Ils allaient le prendre en otage, le torturer et lui couper la tête. C’est ainsi que procédaient ces cinglés. Les yeux de Torres lancèrent des éclairs. A trente mètres de lui – trop loin pour qu’il fasse autre chose que lui tirer dessus – un homme plus jeune pointait un téléphone portable droit vers lui. Ils avaient commencé à filmer leur vidéo de prise d’otage. Il eut envie de descendre ce salaud, mais son capitaine lui avait ordonné de n’utiliser son arme qu’en cas de danger immédiat. Ou était-ce quelqu’un d’autre ? Il ne s’en souvenait pas. Mais il savait qu’il devait obéir aux ordres, dans la mesure du possible.

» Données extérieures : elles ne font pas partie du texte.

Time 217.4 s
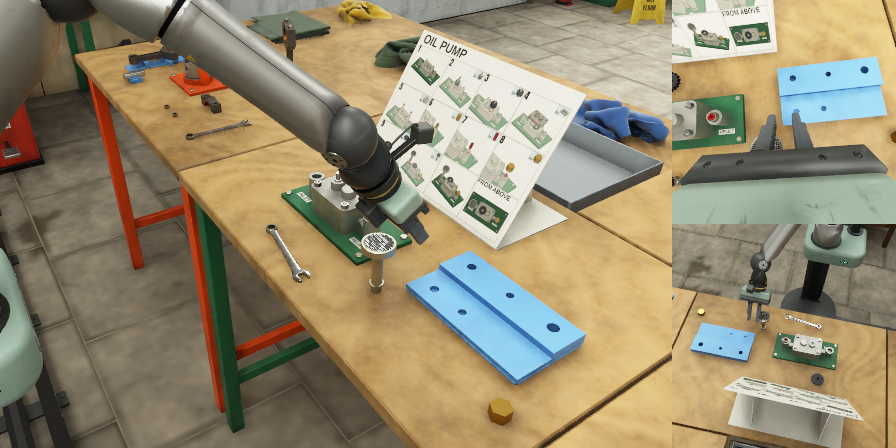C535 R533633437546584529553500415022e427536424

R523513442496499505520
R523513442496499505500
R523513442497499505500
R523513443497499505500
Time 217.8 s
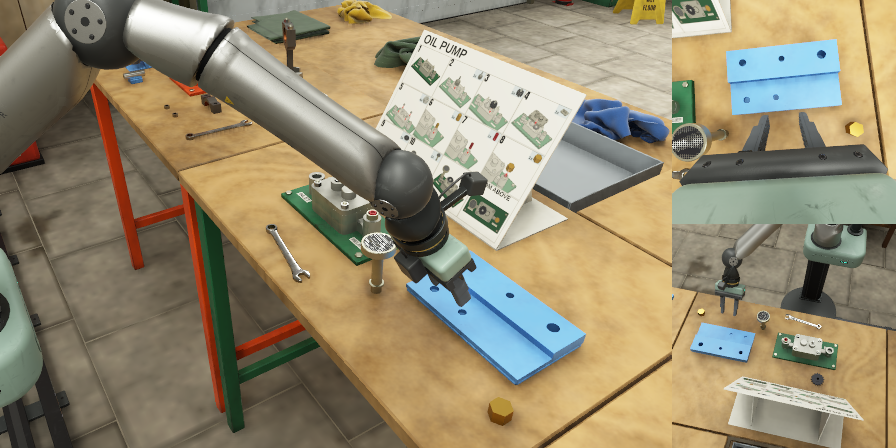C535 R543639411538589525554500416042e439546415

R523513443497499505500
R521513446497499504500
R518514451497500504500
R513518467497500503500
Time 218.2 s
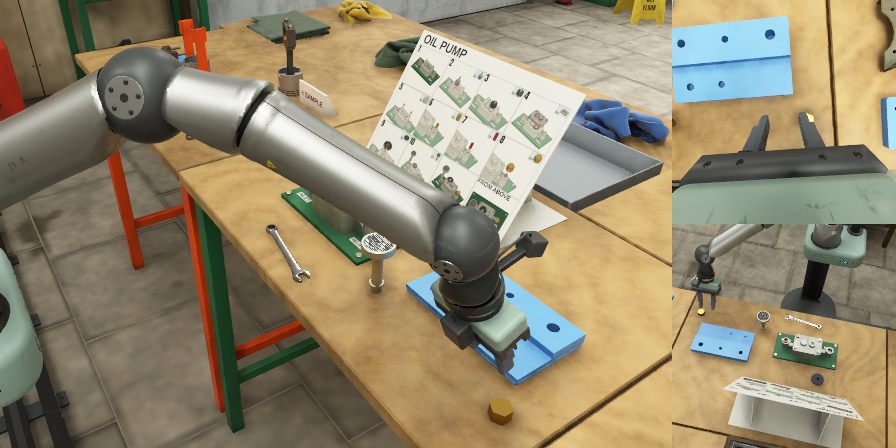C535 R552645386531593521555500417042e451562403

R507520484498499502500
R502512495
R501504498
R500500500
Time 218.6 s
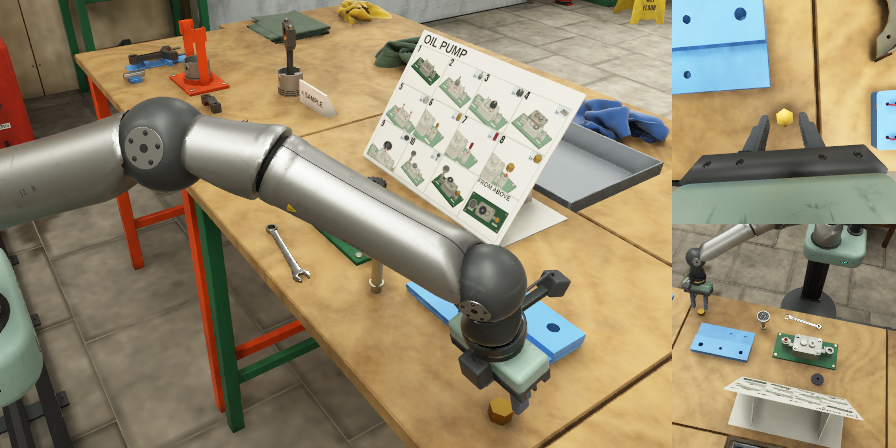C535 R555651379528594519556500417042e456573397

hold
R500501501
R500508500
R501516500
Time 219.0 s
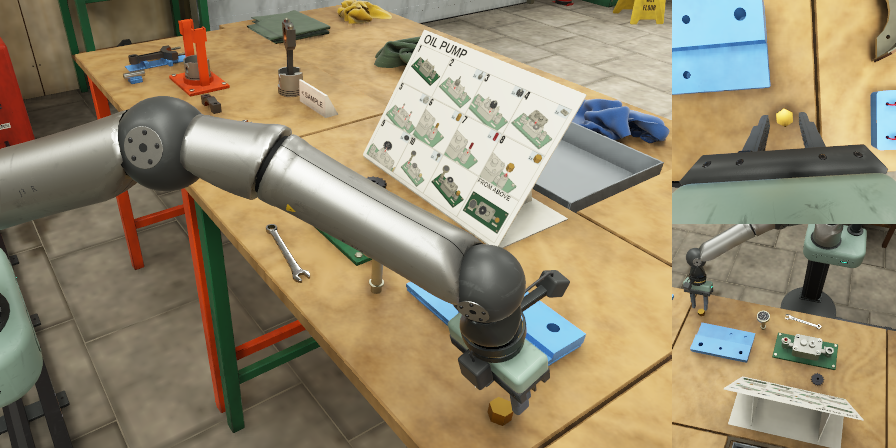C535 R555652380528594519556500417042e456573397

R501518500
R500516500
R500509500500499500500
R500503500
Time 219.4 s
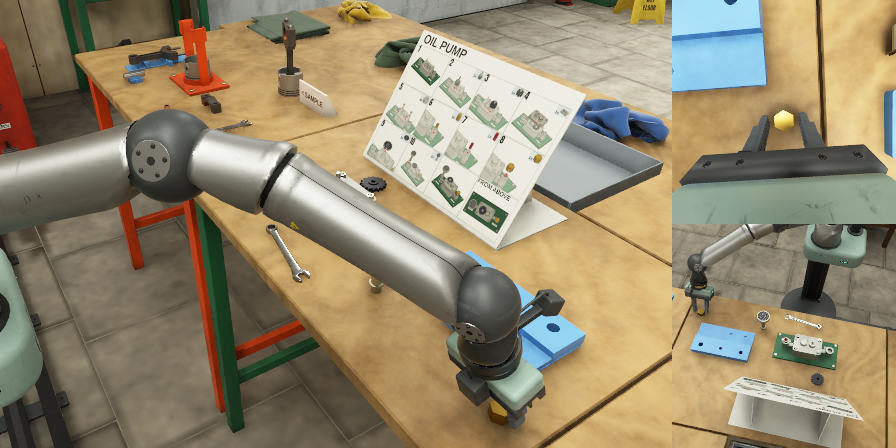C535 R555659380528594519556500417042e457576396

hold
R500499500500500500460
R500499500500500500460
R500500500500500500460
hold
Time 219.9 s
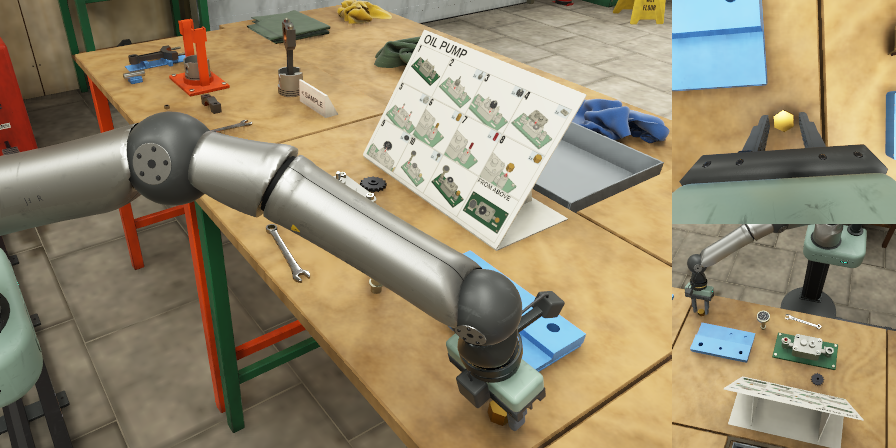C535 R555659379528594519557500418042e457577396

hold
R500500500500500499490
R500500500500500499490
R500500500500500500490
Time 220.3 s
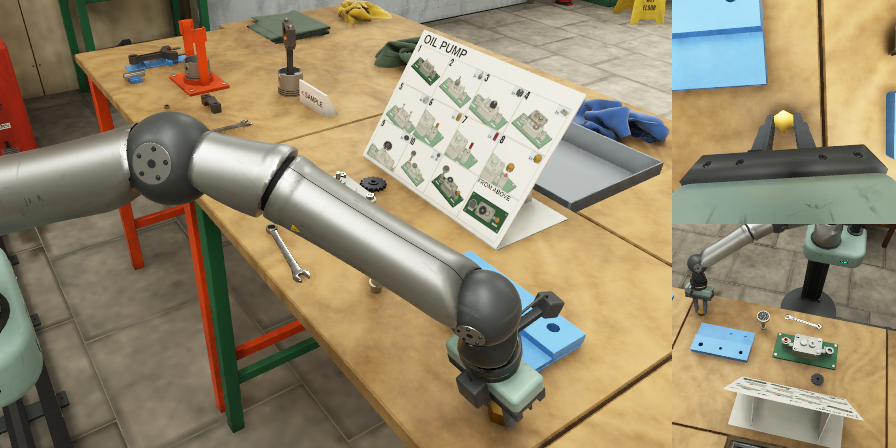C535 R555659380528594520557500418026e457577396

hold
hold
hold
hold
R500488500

Il sentit une autre présence et se retourna. Un autre homme se dirigeait vers lui. Son déguisement consistait en un jean, des baskets et un polo. Bon Dieu. Ils lui en avaient envoyé toute une équipe.
Il devait agir, ou il était foutu.
Il avança une main, paume vers le haut, dans un geste de soumission, mais en même temps il fit deux pas vers la gauche. Au moment où le type en polo se trouva à sa hauteur, il l’attrapa par le col et sortit son pistolet qu’il pressa sur le crâne du rebelle.
— Restez où vous êtes ! hurla-t-il. Bordel, que personne ne s’approche de moi !
Le rebelle avec le faux uniforme avait déjà sorti son arme qu’il pointait sur Torres, mais celui-ci avait le dessus, maintenant. Il recula en direction du CVS en entraînant son otage, de plus en plus vite à chaque seconde, en dépit de la douleur lancinante dans son crâne et de la brûlure à l’estomac. Quand il jeta un regard vers le rebelle – qui n’avançait plus –, il vit que les yeux du salopard étaient jaunes et que des cornes jaillissaient de son crâne. Il cligna des yeux et secoua la tête. Mais, quand il ouvrit à nouveau les yeux, les cornes étaient toujours là, luisant comme de l’obsidienne noire, pointues et menaçantes. Le visage couvert de sueur, Torres se mit à hurler « Non ! », et repoussa son otage. Celui-ci se sauva, non sans avoir jeté un regard en coin vers Torres… il avait lui aussi les yeux jaunes et des cornes, et sa bouche ouverte révéla une rangée de crocs ignobles et une langue fourchue qui s’agitait furieusement.